Improve Insulin Sensitivity
The topic of insulin sensitivity and metabolic health spans entire academic careers so it’s impossible to cover exhaustively. Regardless, I’d like to share a few tips that have personally helped me. Overall, I’ve found that common advice about food and exercise rings true. Eating a diet with lots of vegetables and fiber as well as a balanced mix of unsaturated fats and slow carbohydrates results in long term insulin sensitivity and better glucose control. While I’m still collecting evidence, I have anecdotally found that meals with excessive saturated fat result in insulin resistance. Exercise, especially long duration cardio like running, walking, cycling and cross country skiing result in improved insulin sensitivity during the activity and across the following day or more. Sleep interruption or deprivation causes insulin resistance. Stress causes insulin resistance. These are topics I want to investigate and quantify in future blog posts once I have collected more data, but I’m pretty confident about the directionality and causality of these inputs on insulin sensitivity.
Ultra Rapid Acting Inhaled Insulin (Afrezza)
Inhaled insulin is delivered directly to the bloodstream via the lungs, meaning it begins working almost immediately and is mostly cleared from the system after an hour. This makes it ideal for handling very high glycemic index foods as well as correcting stubborn hyperglycemia without a resulting low 2-4 hours later. See the follow chart comparing the action profiles of Afrezza (TI) and rapid acting insulin (RAA).

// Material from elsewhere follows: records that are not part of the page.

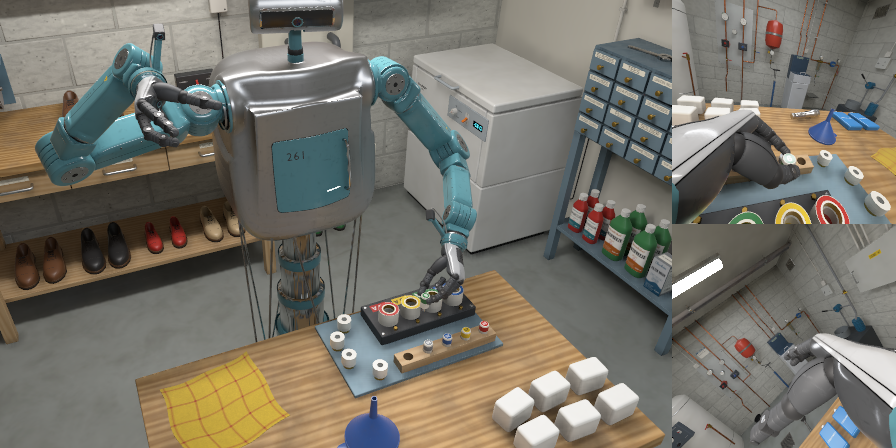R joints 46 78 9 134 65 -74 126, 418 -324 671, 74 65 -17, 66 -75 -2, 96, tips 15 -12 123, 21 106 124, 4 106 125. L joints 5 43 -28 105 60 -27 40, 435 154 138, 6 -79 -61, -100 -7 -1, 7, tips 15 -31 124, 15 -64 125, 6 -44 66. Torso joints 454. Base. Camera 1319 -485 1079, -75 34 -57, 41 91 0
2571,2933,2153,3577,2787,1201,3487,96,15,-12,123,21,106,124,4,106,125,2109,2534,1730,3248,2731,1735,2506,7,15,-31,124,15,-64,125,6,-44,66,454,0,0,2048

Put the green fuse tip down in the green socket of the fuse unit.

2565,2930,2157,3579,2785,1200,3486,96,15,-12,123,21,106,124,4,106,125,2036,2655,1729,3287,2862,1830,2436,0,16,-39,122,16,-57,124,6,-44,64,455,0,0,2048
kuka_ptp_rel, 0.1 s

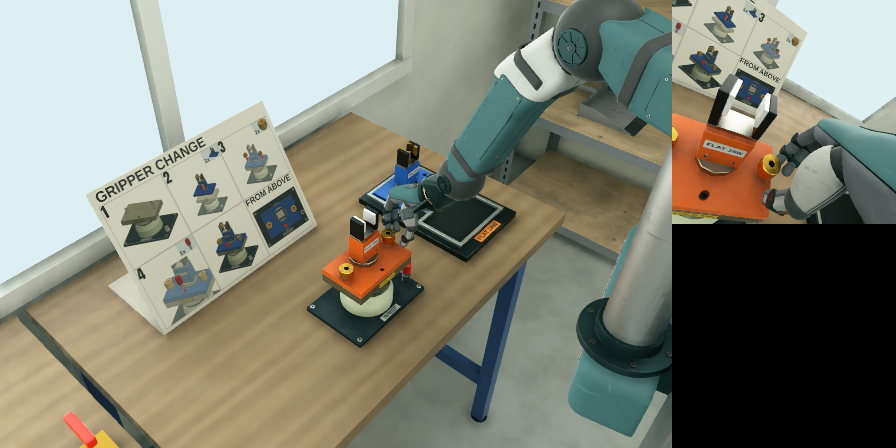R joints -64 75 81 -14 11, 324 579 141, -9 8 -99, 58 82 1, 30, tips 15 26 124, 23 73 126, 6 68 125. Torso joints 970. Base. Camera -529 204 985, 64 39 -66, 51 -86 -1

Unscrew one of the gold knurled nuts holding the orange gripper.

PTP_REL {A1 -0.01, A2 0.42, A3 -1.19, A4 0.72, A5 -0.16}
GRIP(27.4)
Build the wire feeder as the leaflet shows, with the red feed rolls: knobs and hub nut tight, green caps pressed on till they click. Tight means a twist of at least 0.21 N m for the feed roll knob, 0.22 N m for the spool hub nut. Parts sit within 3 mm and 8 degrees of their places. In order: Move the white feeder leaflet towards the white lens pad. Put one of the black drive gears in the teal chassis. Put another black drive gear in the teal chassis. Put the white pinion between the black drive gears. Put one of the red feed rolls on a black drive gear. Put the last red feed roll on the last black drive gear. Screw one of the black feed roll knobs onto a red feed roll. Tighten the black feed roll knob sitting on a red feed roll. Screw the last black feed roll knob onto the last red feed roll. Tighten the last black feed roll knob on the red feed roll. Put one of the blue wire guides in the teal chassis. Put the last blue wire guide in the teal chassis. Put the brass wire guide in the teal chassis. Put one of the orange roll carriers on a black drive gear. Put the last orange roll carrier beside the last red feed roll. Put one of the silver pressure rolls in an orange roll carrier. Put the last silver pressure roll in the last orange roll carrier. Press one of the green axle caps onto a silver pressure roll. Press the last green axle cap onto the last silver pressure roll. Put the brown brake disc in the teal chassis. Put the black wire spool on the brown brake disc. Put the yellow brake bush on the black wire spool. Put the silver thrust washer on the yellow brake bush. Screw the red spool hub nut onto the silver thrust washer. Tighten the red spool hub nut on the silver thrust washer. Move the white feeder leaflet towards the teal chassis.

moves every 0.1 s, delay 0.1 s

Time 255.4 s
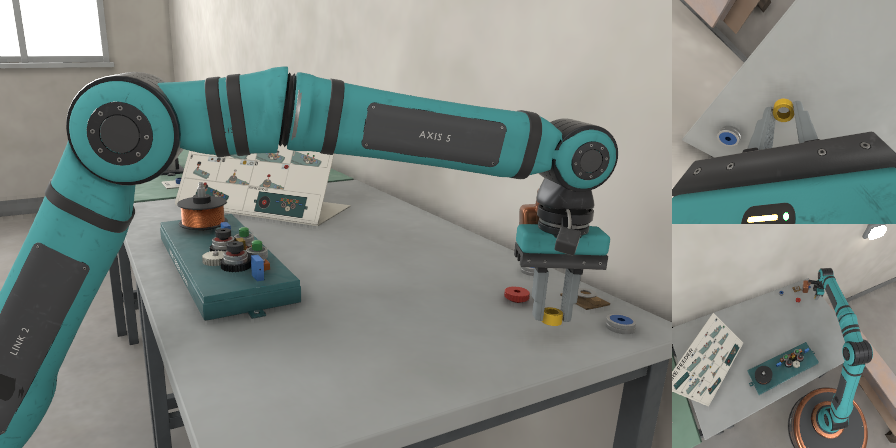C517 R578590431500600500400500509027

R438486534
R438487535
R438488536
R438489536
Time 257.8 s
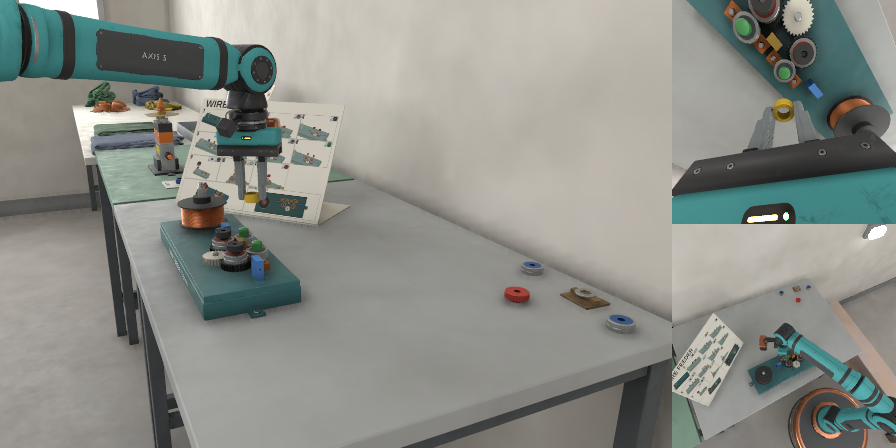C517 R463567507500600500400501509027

I will be trying Afrezza to rapidly correct hyperglycemia and report on my experience in a future post.
GLP1 Receptor Agonists
GLP-1 receptor agonists like Semiglutide (Ozempic) and Tirzepitide (Mounjaro) can slow gastric emptying (reducing postprandial highs), reduce cravings for high glycemic index foods and potentially, though possibly not directly, improve insulin sensitivity. There is existing work investigating GLP-1 receptor agonists in T1D with promising results. I have never tried this class of medications so I cannot add anything to the discussion, but it’s worth noting that they may provide a powerful tool for some type 1 diabetics.
Conclusion
Overall, leading a healthy lifestyle with lots of physical activity, a balanced diet and well planned meals has dramatically improved my glycemic control. Strategically timed physical activity can work wonders to reduce the duration and magnitude of hyperglycemia. I am still investigating the exact correlations between various foods and insulin sensitivity, as well as other tools like Afrezza. This post outlines my current understanding of the effect of lifestyle factors and medications on glycemic control. I will continue to share as my understanding changes while I collect more data and try more strategies.